Working out how to model damage mechanisms
Cooper also conducted modeling and simulations for a generic body armor configuration. The work was aimed at understanding the modeling problem rather than reaching conclusions applicable to specific armor. Her simulation studied pressures within the heart, lungs and other organs in different scenarios, such as a soldier standing about 10 feet from a roadside bomb blast.
“We looked at pressure as well as the shearing stress that can lead to tissue tearing, and found that in this notional case, having padding behind the armor actually increased peak pressures in life-critical organs, the heart and the liver, which could lead to damage,” Cooper said. “It also led to an increase in shear stresses in all of the organs that we looked at.
“This is just an example of how we can use our modeling and simulation tools. If someone came to us with their armor design and said, ‘Would you take a look at this,’ we could vary the materials of the foam padding, the positioning of the foam padding, the size or geometry of the foam padding or of the armor plate itself,” she said. “We could look at variations on their design and let them know this change makes it better, that change makes it worse.”
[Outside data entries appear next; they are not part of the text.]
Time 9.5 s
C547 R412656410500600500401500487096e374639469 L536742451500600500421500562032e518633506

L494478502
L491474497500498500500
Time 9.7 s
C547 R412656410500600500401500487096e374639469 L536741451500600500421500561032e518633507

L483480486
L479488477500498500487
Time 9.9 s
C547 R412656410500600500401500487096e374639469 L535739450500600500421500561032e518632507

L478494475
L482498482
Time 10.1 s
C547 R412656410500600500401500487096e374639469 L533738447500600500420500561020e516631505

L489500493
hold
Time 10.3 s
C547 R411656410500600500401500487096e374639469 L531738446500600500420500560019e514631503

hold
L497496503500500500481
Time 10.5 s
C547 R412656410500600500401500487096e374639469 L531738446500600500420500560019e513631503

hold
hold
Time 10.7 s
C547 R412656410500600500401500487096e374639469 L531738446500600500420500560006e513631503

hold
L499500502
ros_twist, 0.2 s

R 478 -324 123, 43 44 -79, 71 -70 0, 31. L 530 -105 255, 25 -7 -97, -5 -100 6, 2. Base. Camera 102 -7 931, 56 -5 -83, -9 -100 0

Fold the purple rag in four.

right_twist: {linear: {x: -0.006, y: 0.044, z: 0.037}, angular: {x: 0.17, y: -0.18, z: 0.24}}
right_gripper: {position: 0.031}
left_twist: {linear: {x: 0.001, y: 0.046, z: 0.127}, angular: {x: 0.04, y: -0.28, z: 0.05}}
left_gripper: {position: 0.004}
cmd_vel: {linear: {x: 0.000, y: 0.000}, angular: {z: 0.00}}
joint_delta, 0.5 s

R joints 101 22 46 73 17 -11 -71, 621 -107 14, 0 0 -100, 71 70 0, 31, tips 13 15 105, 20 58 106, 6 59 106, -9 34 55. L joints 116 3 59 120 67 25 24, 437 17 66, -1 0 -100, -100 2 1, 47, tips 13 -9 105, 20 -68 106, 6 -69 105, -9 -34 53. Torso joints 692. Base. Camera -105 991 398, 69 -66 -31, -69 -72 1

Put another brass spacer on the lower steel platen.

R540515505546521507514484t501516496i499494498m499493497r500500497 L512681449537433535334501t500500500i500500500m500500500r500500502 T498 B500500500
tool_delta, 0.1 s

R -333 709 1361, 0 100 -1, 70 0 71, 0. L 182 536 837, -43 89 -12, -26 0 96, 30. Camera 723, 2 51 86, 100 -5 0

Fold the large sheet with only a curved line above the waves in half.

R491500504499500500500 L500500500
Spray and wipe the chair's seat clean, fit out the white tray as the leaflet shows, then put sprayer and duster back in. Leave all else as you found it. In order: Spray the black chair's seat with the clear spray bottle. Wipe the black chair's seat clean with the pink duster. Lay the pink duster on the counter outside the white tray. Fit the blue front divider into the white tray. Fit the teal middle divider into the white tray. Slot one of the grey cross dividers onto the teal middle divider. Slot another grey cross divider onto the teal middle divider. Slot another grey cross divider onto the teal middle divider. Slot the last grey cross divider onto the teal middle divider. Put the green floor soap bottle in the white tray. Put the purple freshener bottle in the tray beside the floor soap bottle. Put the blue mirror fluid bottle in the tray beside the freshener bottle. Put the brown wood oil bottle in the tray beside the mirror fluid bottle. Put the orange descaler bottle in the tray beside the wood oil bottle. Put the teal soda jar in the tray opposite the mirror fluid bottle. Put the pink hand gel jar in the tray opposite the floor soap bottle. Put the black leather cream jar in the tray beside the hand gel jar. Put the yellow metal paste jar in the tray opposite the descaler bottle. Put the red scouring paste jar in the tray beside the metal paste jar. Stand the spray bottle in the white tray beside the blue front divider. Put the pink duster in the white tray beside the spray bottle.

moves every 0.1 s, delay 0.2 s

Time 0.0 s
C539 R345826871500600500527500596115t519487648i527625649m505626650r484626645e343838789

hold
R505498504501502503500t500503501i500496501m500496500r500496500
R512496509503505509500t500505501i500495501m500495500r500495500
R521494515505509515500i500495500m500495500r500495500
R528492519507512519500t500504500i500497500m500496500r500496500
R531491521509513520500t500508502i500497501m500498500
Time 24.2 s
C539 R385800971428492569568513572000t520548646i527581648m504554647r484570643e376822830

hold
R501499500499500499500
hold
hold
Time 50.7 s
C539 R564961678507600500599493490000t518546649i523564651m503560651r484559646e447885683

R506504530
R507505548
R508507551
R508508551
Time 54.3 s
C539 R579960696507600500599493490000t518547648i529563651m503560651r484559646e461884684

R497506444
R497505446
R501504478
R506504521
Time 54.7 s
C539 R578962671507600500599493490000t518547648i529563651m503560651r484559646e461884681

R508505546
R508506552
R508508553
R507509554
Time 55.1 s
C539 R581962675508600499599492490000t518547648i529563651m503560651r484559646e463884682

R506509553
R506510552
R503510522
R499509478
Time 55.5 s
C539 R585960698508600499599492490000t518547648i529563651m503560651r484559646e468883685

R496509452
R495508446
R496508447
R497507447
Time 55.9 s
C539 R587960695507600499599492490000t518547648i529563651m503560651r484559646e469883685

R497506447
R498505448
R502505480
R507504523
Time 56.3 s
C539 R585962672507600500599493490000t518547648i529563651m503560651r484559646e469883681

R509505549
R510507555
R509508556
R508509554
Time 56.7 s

The project has a long-term association with Dr. Corey Ford at the University of New Mexico Health Sciences Center and a more recent one with the Air Force San Antonio Military Medical Center. Cooper, Taylor and team member Chad Hovey recently presented their research at the International Mechanical Engineering Congress & Exposition, work that was funded through the Military Medical Center. Haniff and Taylor gave a presentation at the same conference, outlining microscale cavitation studies, work funded by the U.S. Office of Naval Research by Dr. Tim Bentley, and published a paper on the topic in a recent edition of Shock Waves. The fifth team member, Ryan Terpsma, has assisted in macroscale modeling of behind-helmet blunt trauma resulting from bullet impacts.
The team also works with experimental collaborators at Los Alamos National Laboratory, New Mexico Tech and its Energetic Materials Research and Training Center, and Michigan State University, some of whom perform blast tube experiments on a physical model. The project recently began working with Team Wendy, a company that manufactures military and civilian helmets.